Senza titolo 72

Namescrausing. Quella dei moniker delle band -va da sé, ind*e– è la favola bella che solletica le più crasse ilarità o i più folgoranti interessi. Quante volte davanti a un browsing ci viene la tentazione di cliccare su quell’unico file della cartella che raccoglie tutti i pezzi senz’album, poveri orfani, solo perché si chiama Mondo Fumatore o Protassov? E quante ancora, saltando nella foresta dei link che parte da un qualsiasi post nel guestbook di quella superba webradio svedese, scopriamo come abbiamo vissuto per anni senza The Early Morning Stillness Is Broken, oppure Suburban Kids With Biblical Name, quando non piuttosto I Love You But I’ve Chosen Darkness? Credo che un nome collettivo sia quanto mai rivelatore -e più è lungo più dice- salvo scoprire come a volte dietro indicazioni abbaglianti si nascondano fetidi portatori di cattiva musica (cit.)… Per mio conto, pur non avendo mai imbracciato nè tasteggiato nè pestato un qualsiasi strumento (strano, eh?), vorrei tanto fondare i Teletext Maniacs… o i Zeegoolee Candies… naturalmente indiepop zuccheroso…

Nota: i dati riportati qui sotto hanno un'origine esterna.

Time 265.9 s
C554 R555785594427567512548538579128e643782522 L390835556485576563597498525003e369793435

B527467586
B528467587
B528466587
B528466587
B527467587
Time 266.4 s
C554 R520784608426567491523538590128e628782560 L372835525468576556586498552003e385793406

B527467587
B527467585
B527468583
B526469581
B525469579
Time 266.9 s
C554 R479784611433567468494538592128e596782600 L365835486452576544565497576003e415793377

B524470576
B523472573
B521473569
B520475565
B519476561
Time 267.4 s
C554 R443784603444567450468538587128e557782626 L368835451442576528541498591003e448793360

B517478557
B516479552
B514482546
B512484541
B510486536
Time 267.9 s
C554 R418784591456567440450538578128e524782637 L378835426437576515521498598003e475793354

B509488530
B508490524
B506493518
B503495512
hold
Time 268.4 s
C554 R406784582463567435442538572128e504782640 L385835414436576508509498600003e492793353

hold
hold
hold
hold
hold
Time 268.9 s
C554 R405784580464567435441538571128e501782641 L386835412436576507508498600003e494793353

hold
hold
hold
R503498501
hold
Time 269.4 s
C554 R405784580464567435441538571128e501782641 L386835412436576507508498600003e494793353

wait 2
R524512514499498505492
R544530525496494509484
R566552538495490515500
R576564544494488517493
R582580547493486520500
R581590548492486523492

Pro e contro. Renzo Stefanel, recensendo per Rockit il live offlago di venerdì, usa parole esagerate nei miei confronti, che bucano la soglia del mio imbarazzo soprattutto perché pubbliche. La stima è sinceramente ricambiata. Grazie, amico.

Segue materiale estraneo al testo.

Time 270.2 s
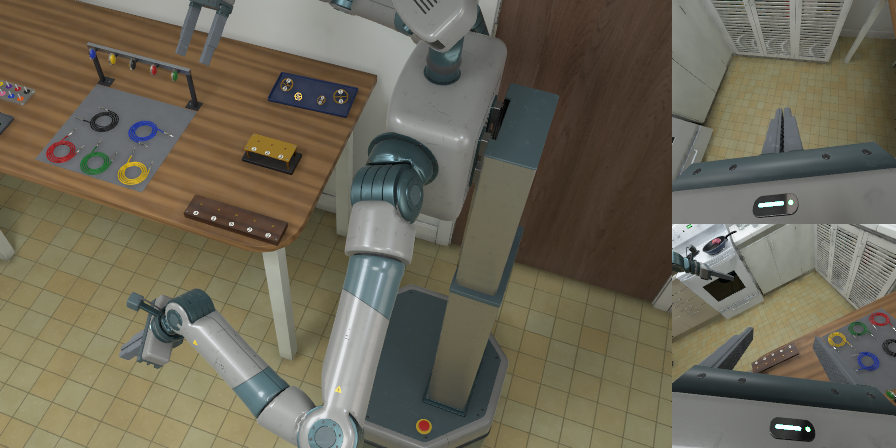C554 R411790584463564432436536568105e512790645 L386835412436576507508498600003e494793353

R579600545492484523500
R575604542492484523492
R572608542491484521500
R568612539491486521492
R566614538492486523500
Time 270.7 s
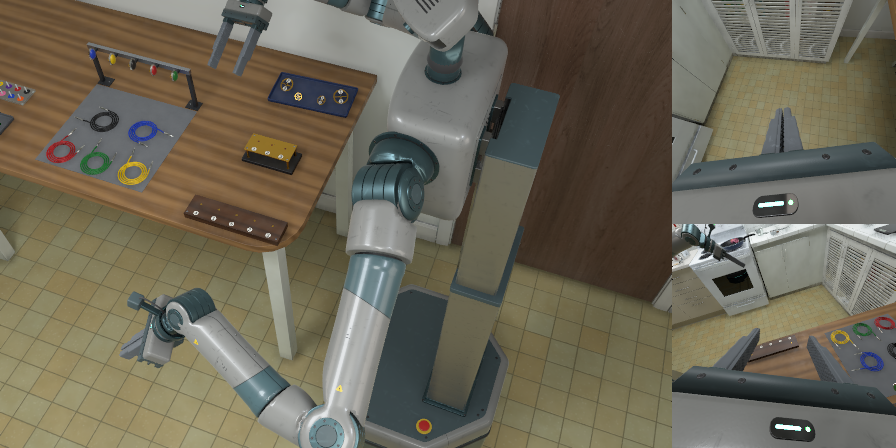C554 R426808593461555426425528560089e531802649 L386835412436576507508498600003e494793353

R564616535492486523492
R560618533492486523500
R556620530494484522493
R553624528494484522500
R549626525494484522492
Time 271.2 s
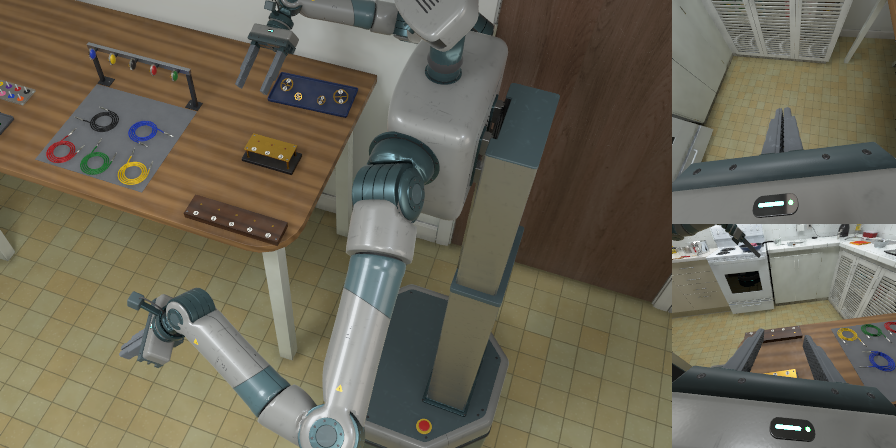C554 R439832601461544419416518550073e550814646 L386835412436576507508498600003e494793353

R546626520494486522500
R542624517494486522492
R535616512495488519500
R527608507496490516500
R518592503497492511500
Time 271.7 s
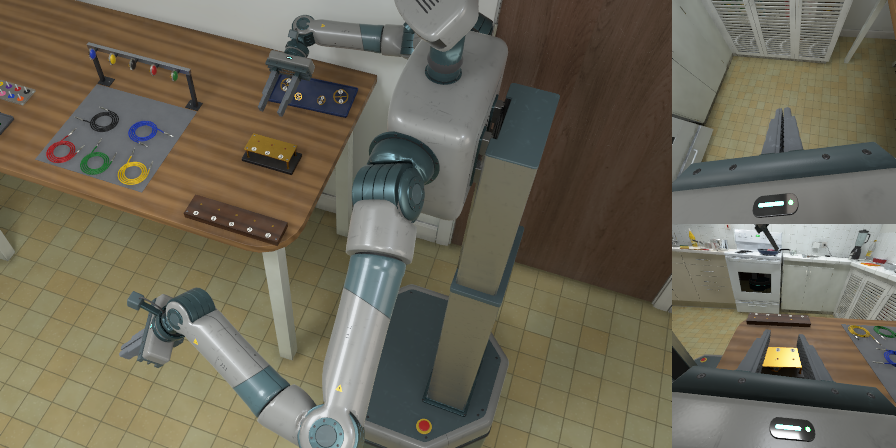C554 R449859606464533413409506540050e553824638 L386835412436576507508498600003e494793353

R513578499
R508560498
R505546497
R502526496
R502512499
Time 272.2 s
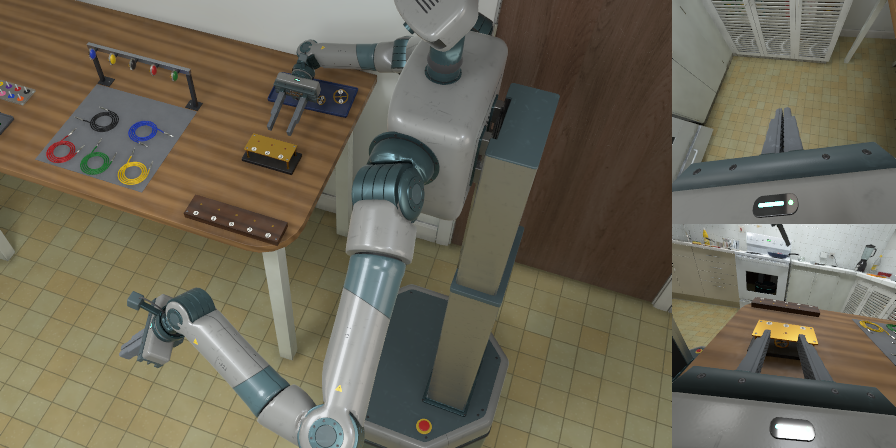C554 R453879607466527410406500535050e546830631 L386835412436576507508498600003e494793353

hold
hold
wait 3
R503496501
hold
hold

Mentre mettevo brodaglia sotto forma di disco, domenica verso sera, mi si avvicinano due baldi ragazzotti da tempo larvatamente antipatizzanti nei miei confronti, un po’ piccati dall’aver letto -con anni di ritardo- il mio pezzullo a tema ciosoto su venessia.com… dimostrando così che quanto è scritto è tutt’altro che falso. Avessero almeno interpretato le parole col giusto spirito (a cominciare dall’ospitalità offertami da un sito che sa anche essere ironico e autoironico), mi avrebbero riconosciuto -tra le righe è assolutamente percepibile- un dissimulato orgoglio di far parte, se non di questa socìetas, almeno di queste mura: diverso come sono dal fenotipo veneziano, ma veneziano di fronte al mondo. La riprova nell’ilarità con cui i lavoratori ACTV -all’80% clodiensi- hanno affisso nella loro stanza alle Fondamenta Nove una stampa del pezzo, e nell’apprezzamento di altra giovane concittadina lettrice del sito di Stefano Soffiato. E non c’è niente da capire, come diceva quello.

Uhm

vabbè… è tornato… ogni stop è solo un altro start, si sa. Gùd lach, Enzino Potlach.

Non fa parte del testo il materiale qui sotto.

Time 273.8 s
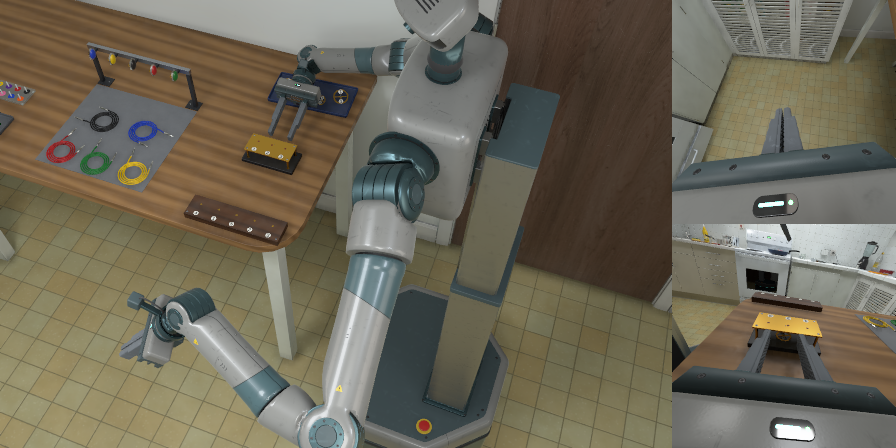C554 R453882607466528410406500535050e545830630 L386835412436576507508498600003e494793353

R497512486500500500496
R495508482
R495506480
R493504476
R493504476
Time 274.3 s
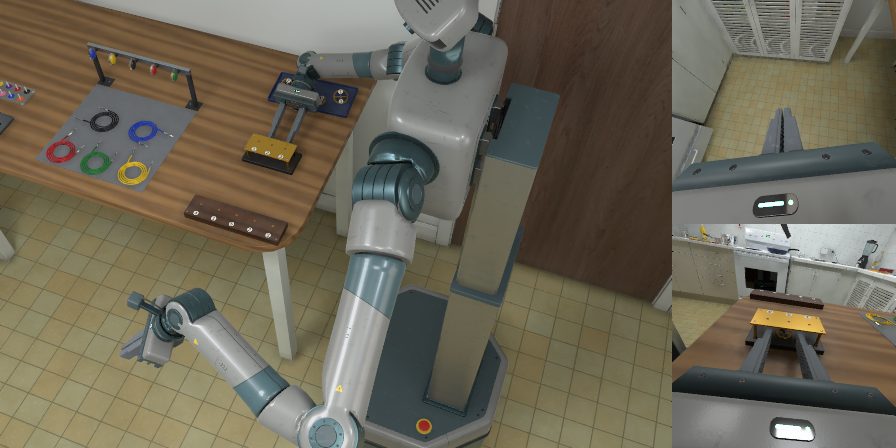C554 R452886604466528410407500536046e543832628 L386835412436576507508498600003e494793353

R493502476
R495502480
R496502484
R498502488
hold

L’estate non esiste, è solo un inverno meno freddo.
Non so come valutare il fatto che questo mio 2005 sia caratterizzato per la più parte da ascolti folkpop, folktronici o comunque lontani svariate entità di tempo-luce dalla fregola da dancefloor che pare avere assorbito tant* stimat* collegh*. Tant’è, ‘Mugimama, is this monkey music?’ di Mugison mi stende con due mosse, calando dall’Islanda-tierra-querida col suo bagaglio di strumenti da palco -Enrico dei Gund ne narra mirabilie, in versione live- e di pelle d’oca. Salvo qualche eccesso rumorista, il paradigma dell’album della maturità è condensato in ‘What I would say in your funeral’ e soprattutto da ‘2 birds‘, toccante elegia a due voci. Scacco matto. Ah, curiosissima la copertina, che a noi chioggiotti ricorda i quadri di Walter Pregnolato 🙂

Effetto invece di consueta perlustrazione quasi notturna la scoperta del gallico Domotic, il cui accattivante nomignolo (e dalli) rimanda coscienziosamente a un uso casalingo dell’elettronica. Infatti l’ascolto del nuovo  ‘Ask the tiger‘ non tradisce, partendo Casiotone4tPA e finendo M83, rivelandosi insomma un elettropop non convenzionale e tutto sommato rinfrancante. Risonanza Magnetica per recensire il precedente ‘Bye bye’ riporta quanto altri (Neural, Kathodik) hanno detto, chiamando in causa "il dream pop anni ’80 attualizzato da glitch e micro-beat, fra analogico e digitale, le ballate folktroniche degli Yo La Tengo o le recenti armonie di Dntel, sembra seguire la strada dei gruppi della Morr Music (ed in particolare degli Isan) arricchendo i loop elettronici con la grazia dei tiny-sounds su pro-Tools". Pare quindi che questo Stephane Laporte abbia fatto centro: ad ascoltare ‘I hate you for ever‘ l’apertura di credito si concede senza difficoltà.

Chi può vada!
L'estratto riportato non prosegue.